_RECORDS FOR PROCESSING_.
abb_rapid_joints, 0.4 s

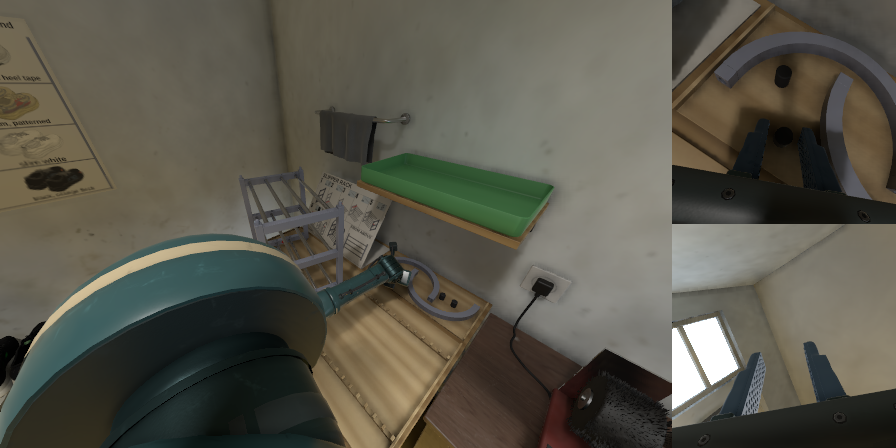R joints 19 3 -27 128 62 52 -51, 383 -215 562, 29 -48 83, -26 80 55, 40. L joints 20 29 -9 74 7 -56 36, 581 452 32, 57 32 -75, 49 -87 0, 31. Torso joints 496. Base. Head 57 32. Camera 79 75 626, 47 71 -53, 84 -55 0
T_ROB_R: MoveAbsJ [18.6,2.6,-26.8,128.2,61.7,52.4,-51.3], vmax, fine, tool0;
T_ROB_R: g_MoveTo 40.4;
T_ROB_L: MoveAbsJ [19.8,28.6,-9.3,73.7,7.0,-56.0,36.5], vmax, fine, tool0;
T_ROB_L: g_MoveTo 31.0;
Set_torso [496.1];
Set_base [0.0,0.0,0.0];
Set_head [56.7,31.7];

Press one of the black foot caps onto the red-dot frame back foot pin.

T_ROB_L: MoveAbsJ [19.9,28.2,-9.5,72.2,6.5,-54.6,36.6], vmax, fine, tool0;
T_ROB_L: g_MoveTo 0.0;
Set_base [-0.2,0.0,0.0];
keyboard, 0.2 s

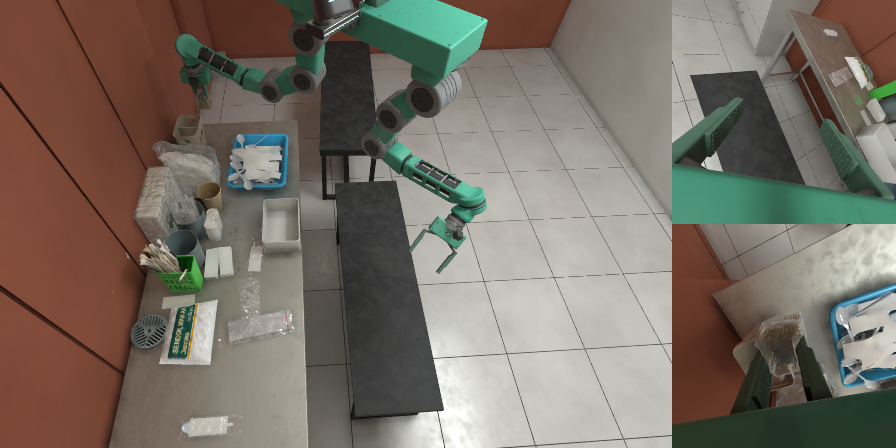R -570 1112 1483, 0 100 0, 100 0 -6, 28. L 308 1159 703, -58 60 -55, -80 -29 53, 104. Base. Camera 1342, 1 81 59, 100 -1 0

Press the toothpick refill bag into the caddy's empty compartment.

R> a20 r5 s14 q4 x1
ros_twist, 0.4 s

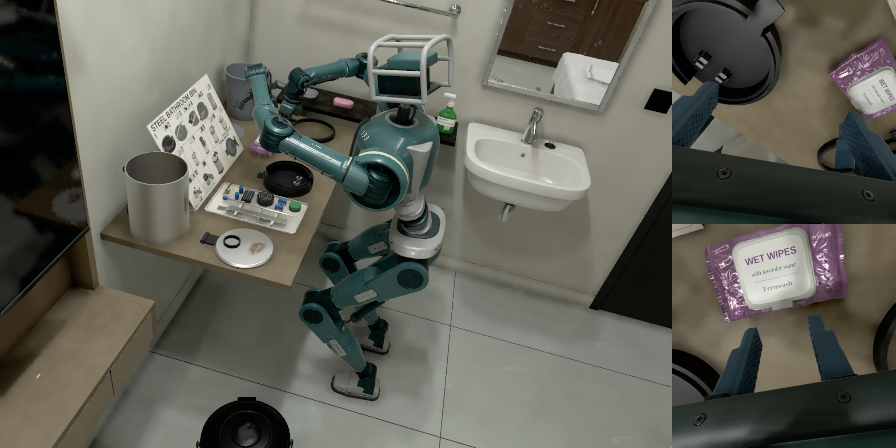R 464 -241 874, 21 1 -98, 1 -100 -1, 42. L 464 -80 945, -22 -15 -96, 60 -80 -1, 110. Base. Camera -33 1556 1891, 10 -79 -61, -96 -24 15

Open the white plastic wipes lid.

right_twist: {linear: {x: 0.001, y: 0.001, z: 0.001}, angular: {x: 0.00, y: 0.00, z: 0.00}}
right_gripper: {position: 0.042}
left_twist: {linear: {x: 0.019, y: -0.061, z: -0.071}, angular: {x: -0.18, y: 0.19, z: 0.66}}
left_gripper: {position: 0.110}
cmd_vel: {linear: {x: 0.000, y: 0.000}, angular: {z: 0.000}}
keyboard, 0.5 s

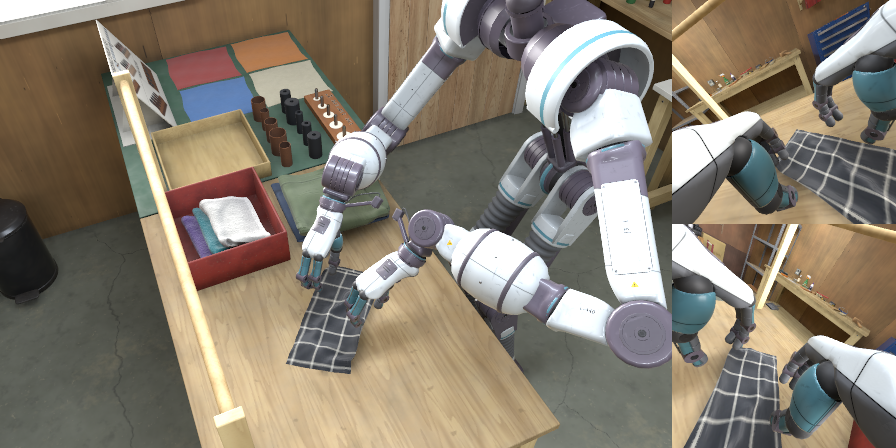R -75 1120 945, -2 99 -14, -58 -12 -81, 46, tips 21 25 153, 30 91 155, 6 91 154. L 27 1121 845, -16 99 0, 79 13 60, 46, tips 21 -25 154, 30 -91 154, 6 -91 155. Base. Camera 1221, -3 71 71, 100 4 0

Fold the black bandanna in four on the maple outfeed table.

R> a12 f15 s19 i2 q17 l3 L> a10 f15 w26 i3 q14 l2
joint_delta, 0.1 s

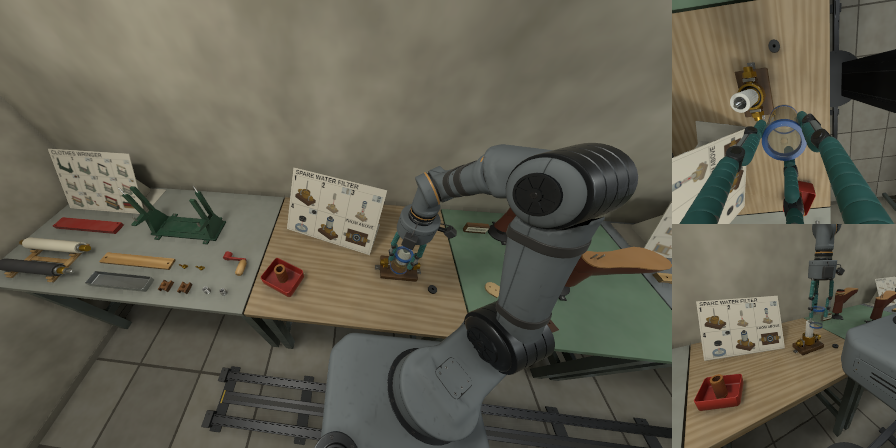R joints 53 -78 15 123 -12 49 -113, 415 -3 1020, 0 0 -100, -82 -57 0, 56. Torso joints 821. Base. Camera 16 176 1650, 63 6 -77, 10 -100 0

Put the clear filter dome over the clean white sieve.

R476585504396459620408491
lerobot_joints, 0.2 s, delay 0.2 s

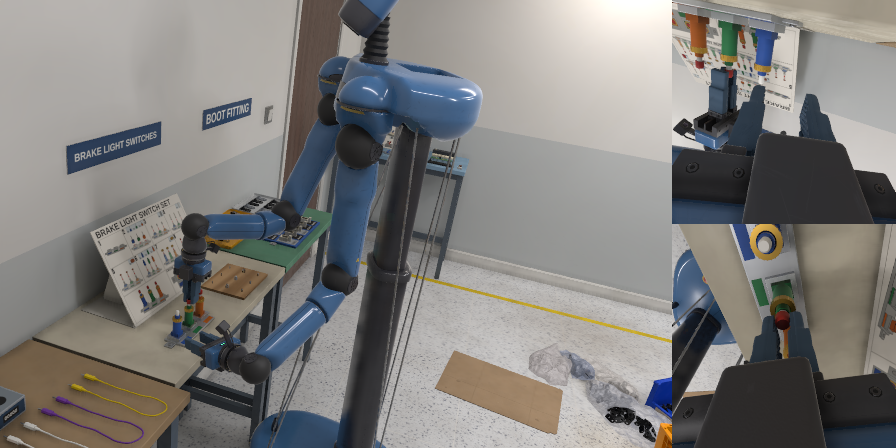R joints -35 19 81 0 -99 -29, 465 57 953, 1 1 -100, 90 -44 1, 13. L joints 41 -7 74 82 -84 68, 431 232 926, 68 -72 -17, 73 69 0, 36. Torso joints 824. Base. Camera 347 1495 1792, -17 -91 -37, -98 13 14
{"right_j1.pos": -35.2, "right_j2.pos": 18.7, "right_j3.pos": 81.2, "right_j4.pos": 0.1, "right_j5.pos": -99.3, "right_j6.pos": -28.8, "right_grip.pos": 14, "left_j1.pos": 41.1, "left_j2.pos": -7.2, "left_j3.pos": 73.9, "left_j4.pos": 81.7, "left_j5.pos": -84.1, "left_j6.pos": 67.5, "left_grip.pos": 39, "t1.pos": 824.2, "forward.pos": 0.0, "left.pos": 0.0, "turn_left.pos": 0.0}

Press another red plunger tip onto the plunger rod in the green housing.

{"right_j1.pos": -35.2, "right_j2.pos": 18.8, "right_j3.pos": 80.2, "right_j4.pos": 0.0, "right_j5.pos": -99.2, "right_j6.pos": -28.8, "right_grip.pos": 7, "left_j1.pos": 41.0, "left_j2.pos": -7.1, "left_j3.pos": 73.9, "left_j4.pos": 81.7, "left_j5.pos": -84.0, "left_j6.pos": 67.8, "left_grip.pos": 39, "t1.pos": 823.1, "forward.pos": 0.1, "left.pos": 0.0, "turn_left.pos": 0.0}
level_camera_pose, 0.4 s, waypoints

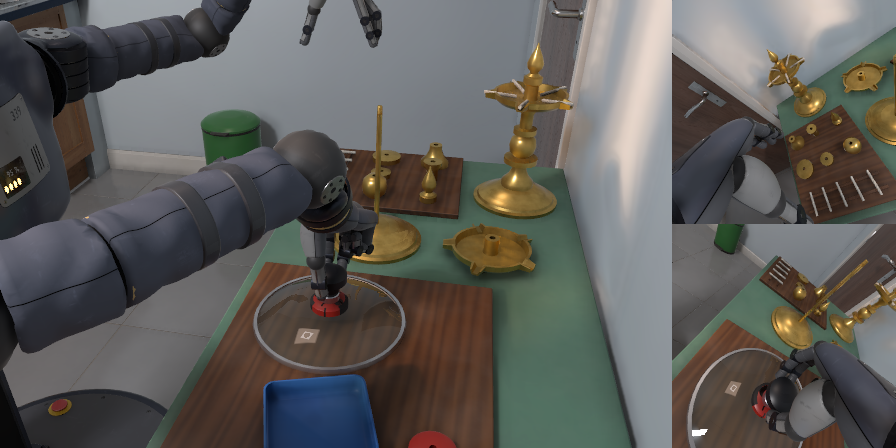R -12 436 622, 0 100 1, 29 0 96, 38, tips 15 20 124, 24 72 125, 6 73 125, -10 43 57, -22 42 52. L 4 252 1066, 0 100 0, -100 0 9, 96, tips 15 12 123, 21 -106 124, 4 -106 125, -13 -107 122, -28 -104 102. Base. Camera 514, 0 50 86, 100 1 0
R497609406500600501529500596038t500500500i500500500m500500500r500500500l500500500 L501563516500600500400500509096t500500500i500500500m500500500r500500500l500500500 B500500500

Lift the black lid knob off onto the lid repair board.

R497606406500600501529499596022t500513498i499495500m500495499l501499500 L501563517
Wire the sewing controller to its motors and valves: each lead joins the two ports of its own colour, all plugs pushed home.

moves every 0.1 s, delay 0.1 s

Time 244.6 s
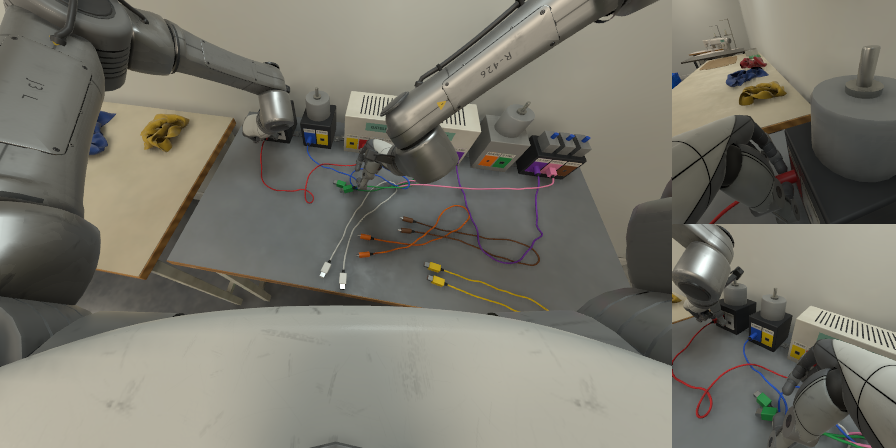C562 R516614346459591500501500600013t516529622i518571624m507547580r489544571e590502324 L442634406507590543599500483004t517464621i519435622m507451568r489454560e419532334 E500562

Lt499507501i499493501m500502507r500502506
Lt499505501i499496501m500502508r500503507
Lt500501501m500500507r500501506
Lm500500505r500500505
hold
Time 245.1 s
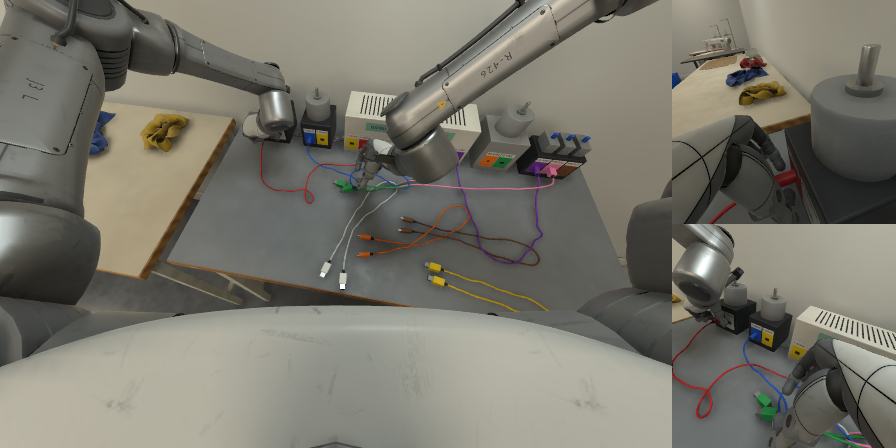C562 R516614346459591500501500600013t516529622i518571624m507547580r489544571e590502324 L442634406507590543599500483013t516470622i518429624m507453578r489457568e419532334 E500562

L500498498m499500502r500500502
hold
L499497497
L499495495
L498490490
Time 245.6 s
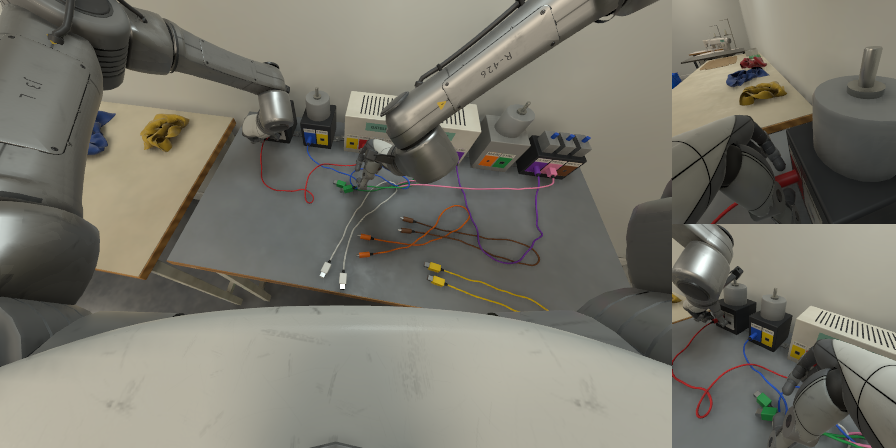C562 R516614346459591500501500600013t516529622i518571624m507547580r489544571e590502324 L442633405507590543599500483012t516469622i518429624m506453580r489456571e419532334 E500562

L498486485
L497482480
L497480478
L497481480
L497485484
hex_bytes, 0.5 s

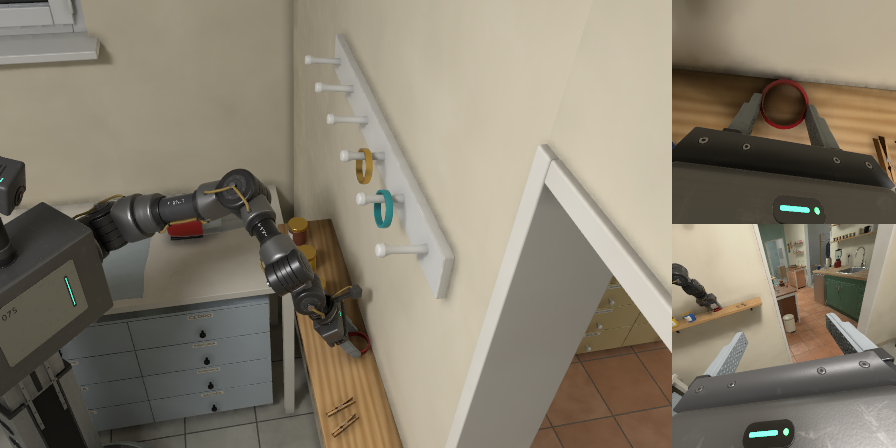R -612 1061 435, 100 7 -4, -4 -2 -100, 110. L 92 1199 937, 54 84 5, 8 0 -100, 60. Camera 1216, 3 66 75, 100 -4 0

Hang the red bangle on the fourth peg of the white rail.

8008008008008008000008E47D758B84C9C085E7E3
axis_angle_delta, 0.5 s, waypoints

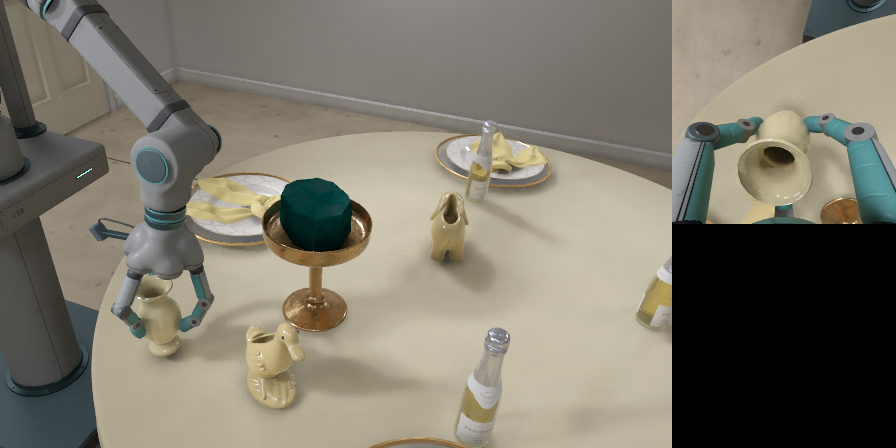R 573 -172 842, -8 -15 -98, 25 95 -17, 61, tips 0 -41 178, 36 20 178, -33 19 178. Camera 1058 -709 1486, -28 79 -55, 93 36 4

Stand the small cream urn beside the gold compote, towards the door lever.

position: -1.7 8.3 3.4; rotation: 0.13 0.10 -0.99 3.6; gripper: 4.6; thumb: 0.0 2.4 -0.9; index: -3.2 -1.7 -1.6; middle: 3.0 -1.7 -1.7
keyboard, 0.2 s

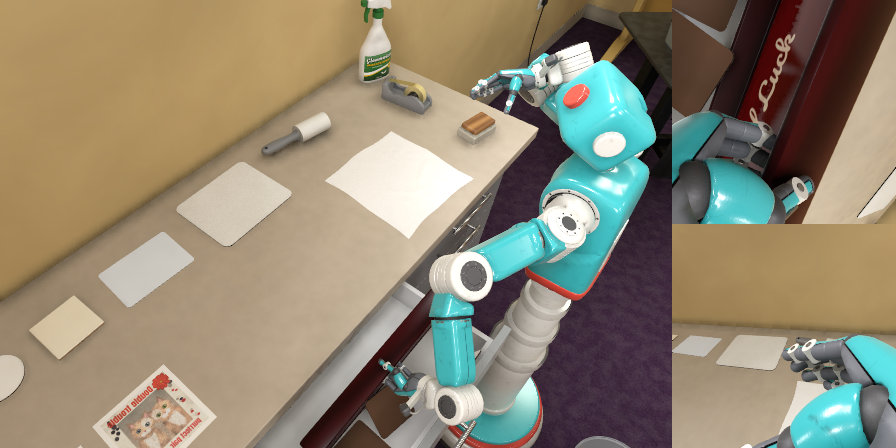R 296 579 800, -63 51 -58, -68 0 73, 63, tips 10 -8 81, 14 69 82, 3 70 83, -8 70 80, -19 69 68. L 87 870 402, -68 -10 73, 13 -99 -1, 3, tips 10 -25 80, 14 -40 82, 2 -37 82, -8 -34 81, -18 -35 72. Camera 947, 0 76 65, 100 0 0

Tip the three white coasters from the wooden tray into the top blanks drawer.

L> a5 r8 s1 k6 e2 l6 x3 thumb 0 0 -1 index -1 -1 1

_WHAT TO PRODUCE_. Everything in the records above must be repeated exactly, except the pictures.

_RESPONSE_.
abb_rapid_joints, 0.4 s

R joints 19 3 -27 128 62 52 -51, 383 -215 562, 29 -48 83, -26 80 55, 40. L joints 20 29 -9 74 7 -56 36, 581 452 32, 57 32 -75, 49 -87 0, 31. Torso joints 496. Base. Head 57 32. Camera 79 75 626, 47 71 -53, 84 -55 0
T_ROB_R: MoveAbsJ [18.6,2.6,-26.8,128.2,61.7,52.4,-51.3], vmax, fine, tool0;
T_ROB_R: g_MoveTo 40.4;
T_ROB_L: MoveAbsJ [19.8,28.6,-9.3,73.7,7.0,-56.0,36.5], vmax, fine, tool0;
T_ROB_L: g_MoveTo 31.0;
Set_torso [496.1];
Set_base [0.0,0.0,0.0];
Set_head [56.7,31.7];

Press one of the black foot caps onto the red-dot frame back foot pin.

T_ROB_L: MoveAbsJ [19.9,28.2,-9.5,72.2,6.5,-54.6,36.6], vmax, fine, tool0;
T_ROB_L: g_MoveTo 0.0;
Set_base [-0.2,0.0,0.0];
keyboard, 0.2 s

R -570 1112 1483, 0 100 0, 100 0 -6, 28. L 308 1159 703, -58 60 -55, -80 -29 53, 104. Base. Camera 1342, 1 81 59, 100 -1 0

Press the toothpick refill bag into the caddy's empty compartment.

R> a20 r5 s14 q4 x1
ros_twist, 0.4 s

R 464 -241 874, 21 1 -98, 1 -100 -1, 42. L 464 -80 945, -22 -15 -96, 60 -80 -1, 110. Base. Camera -33 1556 1891, 10 -79 -61, -96 -24 15

Open the white plastic wipes lid.

right_twist: {linear: {x: 0.001, y: 0.001, z: 0.001}, angular: {x: 0.00, y: 0.00, z: 0.00}}
right_gripper: {position: 0.042}
left_twist: {linear: {x: 0.019, y: -0.061, z: -0.071}, angular: {x: -0.18, y: 0.19, z: 0.66}}
left_gripper: {position: 0.110}
cmd_vel: {linear: {x: 0.000, y: 0.000}, angular: {z: 0.000}}
keyboard, 0.5 s

R -75 1120 945, -2 99 -14, -58 -12 -81, 46, tips 21 25 153, 30 91 155, 6 91 154. L 27 1121 845, -16 99 0, 79 13 60, 46, tips 21 -25 154, 30 -91 154, 6 -91 155. Base. Camera 1221, -3 71 71, 100 4 0

Fold the black bandanna in four on the maple outfeed table.

R> a12 f15 s19 i2 q17 l3 L> a10 f15 w26 i3 q14 l2
joint_delta, 0.1 s

R joints 53 -78 15 123 -12 49 -113, 415 -3 1020, 0 0 -100, -82 -57 0, 56. Torso joints 821. Base. Camera 16 176 1650, 63 6 -77, 10 -100 0

Put the clear filter dome over the clean white sieve.

R476585504396459620408491
lerobot_joints, 0.2 s, delay 0.2 s

R joints -35 19 81 0 -99 -29, 465 57 953, 1 1 -100, 90 -44 1, 13. L joints 41 -7 74 82 -84 68, 431 232 926, 68 -72 -17, 73 69 0, 36. Torso joints 824. Base. Camera 347 1495 1792, -17 -91 -37, -98 13 14
{"right_j1.pos": -35.2, "right_j2.pos": 18.7, "right_j3.pos": 81.2, "right_j4.pos": 0.1, "right_j5.pos": -99.3, "right_j6.pos": -28.8, "right_grip.pos": 14, "left_j1.pos": 41.1, "left_j2.pos": -7.2, "left_j3.pos": 73.9, "left_j4.pos": 81.7, "left_j5.pos": -84.1, "left_j6.pos": 67.5, "left_grip.pos": 39, "t1.pos": 824.2, "forward.pos": 0.0, "left.pos": 0.0, "turn_left.pos": 0.0}

Press another red plunger tip onto the plunger rod in the green housing.

{"right_j1.pos": -35.2, "right_j2.pos": 18.8, "right_j3.pos": 80.2, "right_j4.pos": 0.0, "right_j5.pos": -99.2, "right_j6.pos": -28.8, "right_grip.pos": 7, "left_j1.pos": 41.0, "left_j2.pos": -7.1, "left_j3.pos": 73.9, "left_j4.pos": 81.7, "left_j5.pos": -84.0, "left_j6.pos": 67.8, "left_grip.pos": 39, "t1.pos": 823.1, "forward.pos": 0.1, "left.pos": 0.0, "turn_left.pos": 0.0}
level_camera_pose, 0.4 s, waypoints

R -12 436 622, 0 100 1, 29 0 96, 38, tips 15 20 124, 24 72 125, 6 73 125, -10 43 57, -22 42 52. L 4 252 1066, 0 100 0, -100 0 9, 96, tips 15 12 123, 21 -106 124, 4 -106 125, -13 -107 122, -28 -104 102. Base. Camera 514, 0 50 86, 100 1 0
R497609406500600501529500596038t500500500i500500500m500500500r500500500l500500500 L501563516500600500400500509096t500500500i500500500m500500500r500500500l500500500 B500500500

Lift the black lid knob off onto the lid repair board.

R497606406500600501529499596022t500513498i499495500m500495499l501499500 L501563517
Wire the sewing controller to its motors and valves: each lead joins the two ports of its own colour, all plugs pushed home.

moves every 0.1 s, delay 0.1 s

Time 244.6 s
C562 R516614346459591500501500600013t516529622i518571624m507547580r489544571e590502324 L442634406507590543599500483004t517464621i519435622m507451568r489454560e419532334 E500562

Lt499507501i499493501m500502507r500502506
Lt499505501i499496501m500502508r500503507
Lt500501501m500500507r500501506
Lm500500505r500500505
hold
Time 245.1 s
C562 R516614346459591500501500600013t516529622i518571624m507547580r489544571e590502324 L442634406507590543599500483013t516470622i518429624m507453578r489457568e419532334 E500562

L500498498m499500502r500500502
hold
L499497497
L499495495
L498490490
Time 245.6 s
C562 R516614346459591500501500600013t516529622i518571624m507547580r489544571e590502324 L442633405507590543599500483012t516469622i518429624m506453580r489456571e419532334 E500562

L498486485
L497482480
L497480478
L497481480
L497485484
hex_bytes, 0.5 s

R -612 1061 435, 100 7 -4, -4 -2 -100, 110. L 92 1199 937, 54 84 5, 8 0 -100, 60. Camera 1216, 3 66 75, 100 -4 0

Hang the red bangle on the fourth peg of the white rail.

8008008008008008000008E47D758B84C9C085E7E3
axis_angle_delta, 0.5 s, waypoints

R 573 -172 842, -8 -15 -98, 25 95 -17, 61, tips 0 -41 178, 36 20 178, -33 19 178. Camera 1058 -709 1486, -28 79 -55, 93 36 4

Stand the small cream urn beside the gold compote, towards the door lever.

position: -1.7 8.3 3.4; rotation: 0.13 0.10 -0.99 3.6; gripper: 4.6; thumb: 0.0 2.4 -0.9; index: -3.2 -1.7 -1.6; middle: 3.0 -1.7 -1.7
keyboard, 0.2 s

R 296 579 800, -63 51 -58, -68 0 73, 63, tips 10 -8 81, 14 69 82, 3 70 83, -8 70 80, -19 69 68. L 87 870 402, -68 -10 73, 13 -99 -1, 3, tips 10 -25 80, 14 -40 82, 2 -37 82, -8 -34 81, -18 -35 72. Camera 947, 0 76 65, 100 0 0

Tip the three white coasters from the wooden tray into the top blanks drawer.

L> a5 r8 s1 k6 e2 l6 x3 thumb 0 0 -1 index -1 -1 1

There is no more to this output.